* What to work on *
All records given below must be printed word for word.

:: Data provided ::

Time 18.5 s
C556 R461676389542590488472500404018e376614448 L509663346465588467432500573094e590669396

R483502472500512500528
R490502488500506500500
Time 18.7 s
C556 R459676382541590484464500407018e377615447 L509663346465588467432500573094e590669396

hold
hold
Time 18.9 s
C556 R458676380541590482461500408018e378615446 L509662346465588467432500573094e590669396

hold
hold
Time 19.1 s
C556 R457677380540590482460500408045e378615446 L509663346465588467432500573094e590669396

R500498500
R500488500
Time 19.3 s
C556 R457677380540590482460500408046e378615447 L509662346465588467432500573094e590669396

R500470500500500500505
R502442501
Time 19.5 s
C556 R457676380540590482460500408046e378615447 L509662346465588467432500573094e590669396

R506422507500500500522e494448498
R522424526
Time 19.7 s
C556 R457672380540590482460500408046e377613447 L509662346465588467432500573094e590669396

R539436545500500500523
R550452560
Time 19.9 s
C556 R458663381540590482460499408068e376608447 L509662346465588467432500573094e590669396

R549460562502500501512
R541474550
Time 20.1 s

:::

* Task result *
Time 18.5 s
C556 R461676389542590488472500404018e376614448 L509663346465588467432500573094e590669396

R483502472500512500528
R490502488500506500500
Time 18.7 s
C556 R459676382541590484464500407018e377615447 L509663346465588467432500573094e590669396

hold
hold
Time 18.9 s
C556 R458676380541590482461500408018e378615446 L509662346465588467432500573094e590669396

hold
hold
Time 19.1 s
C556 R457677380540590482460500408045e378615446 L509663346465588467432500573094e590669396

R500498500
R500488500
Time 19.3 s
C556 R457677380540590482460500408046e378615447 L509662346465588467432500573094e590669396

R500470500500500500505
R502442501
Time 19.5 s
C556 R457676380540590482460500408046e378615447 L509662346465588467432500573094e590669396

R506422507500500500522e494448498
R522424526
Time 19.7 s
C556 R457672380540590482460500408046e377613447 L509662346465588467432500573094e590669396

R539436545500500500523
R550452560
Time 19.9 s
C556 R458663381540590482460499408068e376608447 L509662346465588467432500573094e590669396

R549460562502500501512
R541474550
Time 20.1 s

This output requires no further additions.